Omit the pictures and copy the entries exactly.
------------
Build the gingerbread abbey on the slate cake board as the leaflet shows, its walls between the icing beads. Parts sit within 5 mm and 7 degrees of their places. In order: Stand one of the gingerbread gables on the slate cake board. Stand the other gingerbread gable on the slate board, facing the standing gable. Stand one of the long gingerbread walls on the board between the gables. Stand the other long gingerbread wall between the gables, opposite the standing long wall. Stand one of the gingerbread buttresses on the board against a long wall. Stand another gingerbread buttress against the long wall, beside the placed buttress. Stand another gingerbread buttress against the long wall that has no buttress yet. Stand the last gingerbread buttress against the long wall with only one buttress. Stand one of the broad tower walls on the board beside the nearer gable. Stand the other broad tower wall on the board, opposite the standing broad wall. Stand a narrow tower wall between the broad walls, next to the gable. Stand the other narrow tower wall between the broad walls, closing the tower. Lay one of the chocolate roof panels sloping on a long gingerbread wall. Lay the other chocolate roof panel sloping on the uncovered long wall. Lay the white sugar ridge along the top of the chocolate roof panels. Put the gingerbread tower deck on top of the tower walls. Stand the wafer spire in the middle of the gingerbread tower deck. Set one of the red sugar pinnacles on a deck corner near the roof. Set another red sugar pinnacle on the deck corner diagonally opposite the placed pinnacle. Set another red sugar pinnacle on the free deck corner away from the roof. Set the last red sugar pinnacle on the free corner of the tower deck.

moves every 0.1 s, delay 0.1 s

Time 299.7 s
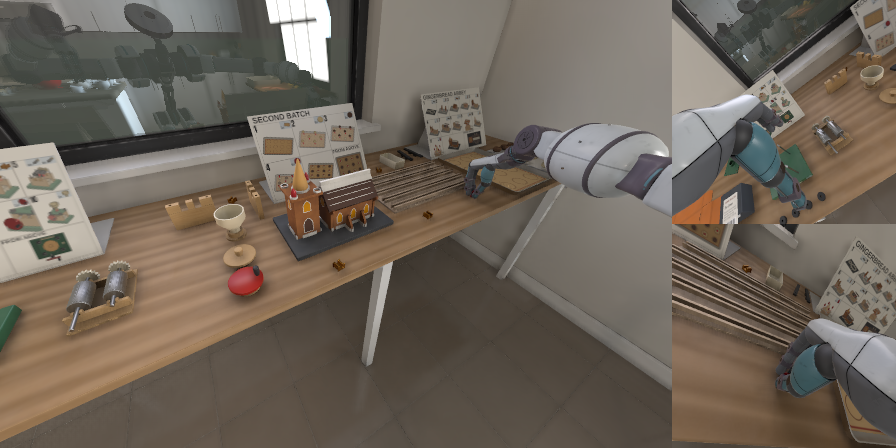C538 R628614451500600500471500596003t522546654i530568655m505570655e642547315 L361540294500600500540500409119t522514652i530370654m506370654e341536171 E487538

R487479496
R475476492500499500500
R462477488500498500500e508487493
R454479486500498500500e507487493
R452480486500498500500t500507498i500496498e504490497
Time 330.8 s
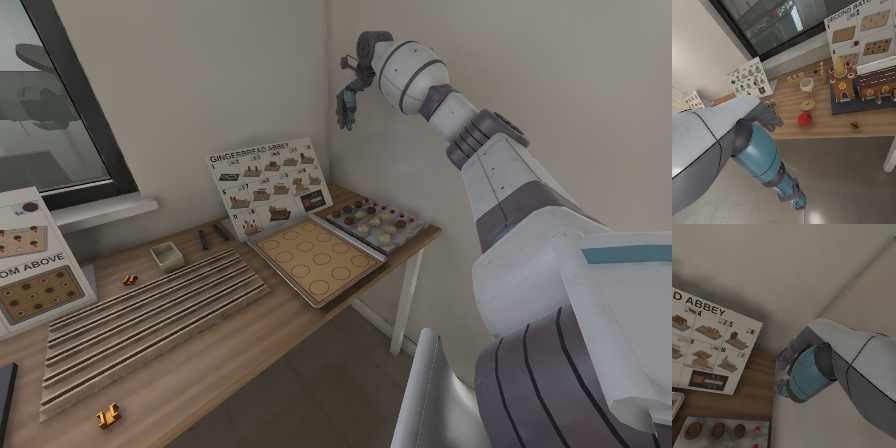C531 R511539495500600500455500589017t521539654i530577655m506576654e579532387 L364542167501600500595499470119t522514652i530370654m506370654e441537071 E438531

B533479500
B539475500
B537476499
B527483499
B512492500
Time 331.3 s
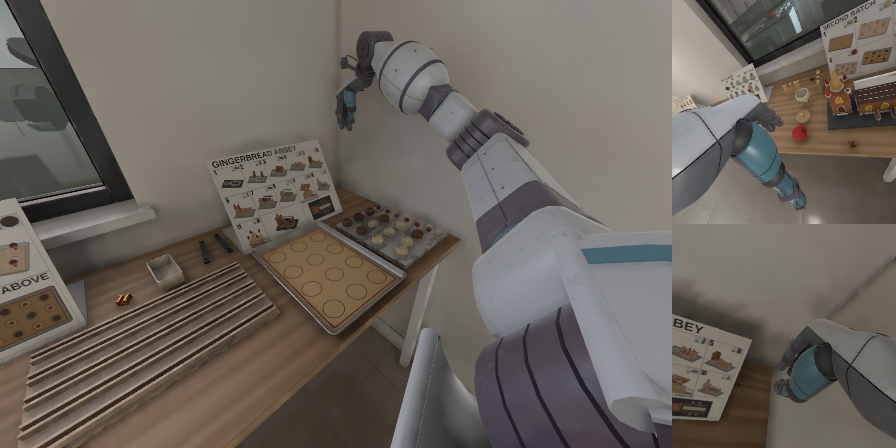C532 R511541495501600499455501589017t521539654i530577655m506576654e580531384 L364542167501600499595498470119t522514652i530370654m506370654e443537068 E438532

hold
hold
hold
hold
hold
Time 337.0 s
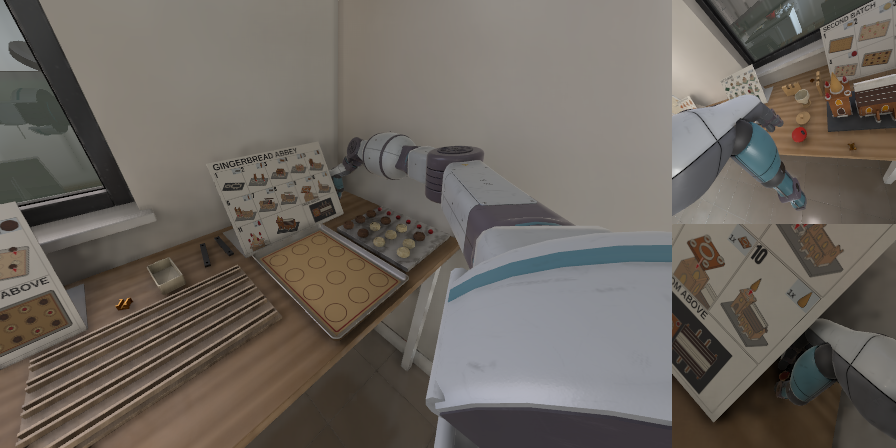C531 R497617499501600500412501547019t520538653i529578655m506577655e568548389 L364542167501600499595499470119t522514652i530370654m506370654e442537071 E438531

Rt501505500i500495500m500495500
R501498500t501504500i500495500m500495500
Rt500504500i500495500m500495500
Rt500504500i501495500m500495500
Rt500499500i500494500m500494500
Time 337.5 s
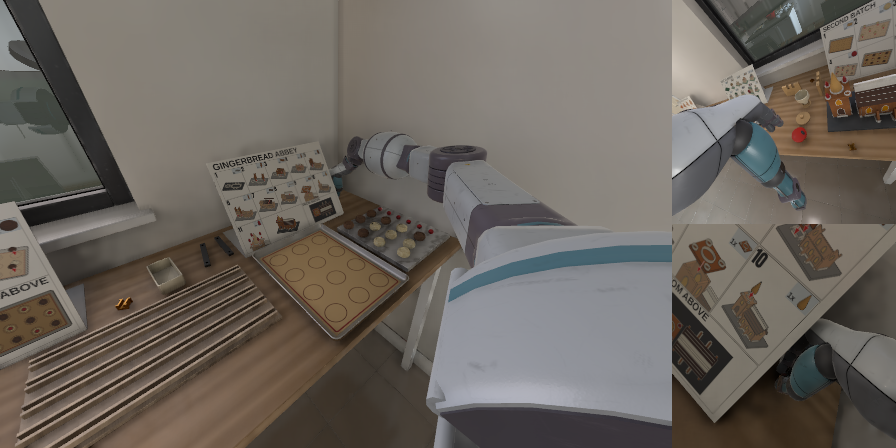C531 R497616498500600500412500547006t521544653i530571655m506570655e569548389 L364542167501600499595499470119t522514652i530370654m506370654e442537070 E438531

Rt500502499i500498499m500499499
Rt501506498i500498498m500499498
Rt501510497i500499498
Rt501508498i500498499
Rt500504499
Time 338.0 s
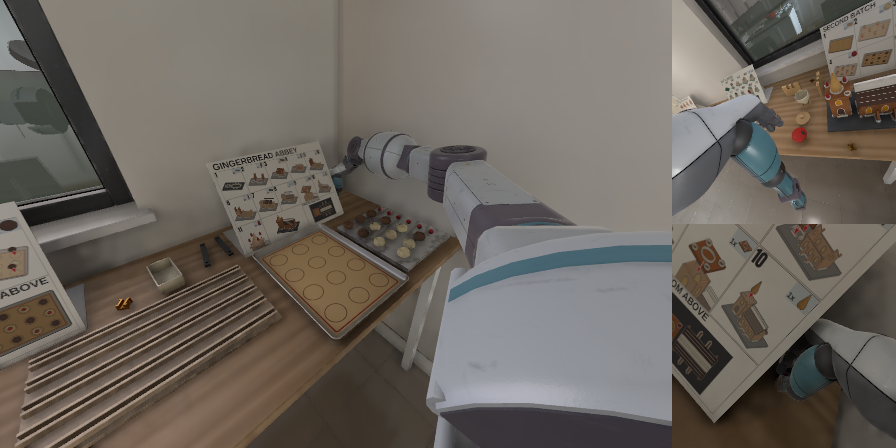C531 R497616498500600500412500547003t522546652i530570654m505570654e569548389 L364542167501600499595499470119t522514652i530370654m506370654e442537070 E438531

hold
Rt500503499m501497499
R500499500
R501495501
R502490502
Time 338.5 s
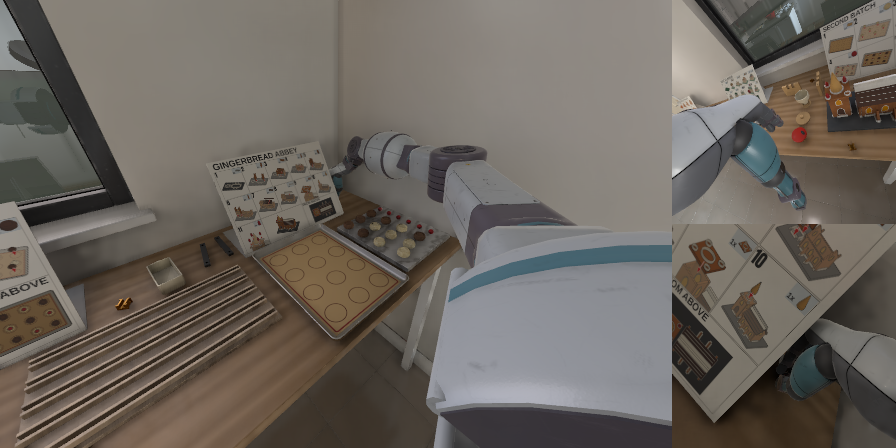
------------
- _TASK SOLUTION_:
Build the gingerbread abbey on the slate cake board as the leaflet shows, its walls between the icing beads. Parts sit within 5 mm and 7 degrees of their places. In order: Stand one of the gingerbread gables on the slate cake board. Stand the other gingerbread gable on the slate board, facing the standing gable. Stand one of the long gingerbread walls on the board between the gables. Stand the other long gingerbread wall between the gables, opposite the standing long wall. Stand one of the gingerbread buttresses on the board against a long wall. Stand another gingerbread buttress against the long wall, beside the placed buttress. Stand another gingerbread buttress against the long wall that has no buttress yet. Stand the last gingerbread buttress against the long wall with only one buttress. Stand one of the broad tower walls on the board beside the nearer gable. Stand the other broad tower wall on the board, opposite the standing broad wall. Stand a narrow tower wall between the broad walls, next to the gable. Stand the other narrow tower wall between the broad walls, closing the tower. Lay one of the chocolate roof panels sloping on a long gingerbread wall. Lay the other chocolate roof panel sloping on the uncovered long wall. Lay the white sugar ridge along the top of the chocolate roof panels. Put the gingerbread tower deck on top of the tower walls. Stand the wafer spire in the middle of the gingerbread tower deck. Set one of the red sugar pinnacles on a deck corner near the roof. Set another red sugar pinnacle on the deck corner diagonally opposite the placed pinnacle. Set another red sugar pinnacle on the free deck corner away from the roof. Set the last red sugar pinnacle on the free corner of the tower deck.

moves every 0.1 s, delay 0.1 s

Time 299.7 s
C538 R628614451500600500471500596003t522546654i530568655m505570655e642547315 L361540294500600500540500409119t522514652i530370654m506370654e341536171 E487538

R487479496
R475476492500499500500
R462477488500498500500e508487493
R454479486500498500500e507487493
R452480486500498500500t500507498i500496498e504490497
Time 330.8 s
C531 R511539495500600500455500589017t521539654i530577655m506576654e579532387 L364542167501600500595499470119t522514652i530370654m506370654e441537071 E438531

B533479500
B539475500
B537476499
B527483499
B512492500
Time 331.3 s
C532 R511541495501600499455501589017t521539654i530577655m506576654e580531384 L364542167501600499595498470119t522514652i530370654m506370654e443537068 E438532

hold
hold
hold
hold
hold
Time 337.0 s
C531 R497617499501600500412501547019t520538653i529578655m506577655e568548389 L364542167501600499595499470119t522514652i530370654m506370654e442537071 E438531

Rt501505500i500495500m500495500
R501498500t501504500i500495500m500495500
Rt500504500i500495500m500495500
Rt500504500i501495500m500495500
Rt500499500i500494500m500494500
Time 337.5 s
C531 R497616498500600500412500547006t521544653i530571655m506570655e569548389 L364542167501600499595499470119t522514652i530370654m506370654e442537070 E438531

Rt500502499i500498499m500499499
Rt501506498i500498498m500499498
Rt501510497i500499498
Rt501508498i500498499
Rt500504499
Time 338.0 s
C531 R497616498500600500412500547003t522546652i530570654m505570654e569548389 L364542167501600499595499470119t522514652i530370654m506370654e442537070 E438531

hold
Rt500503499m501497499
R500499500
R501495501
R502490502
Time 338.5 s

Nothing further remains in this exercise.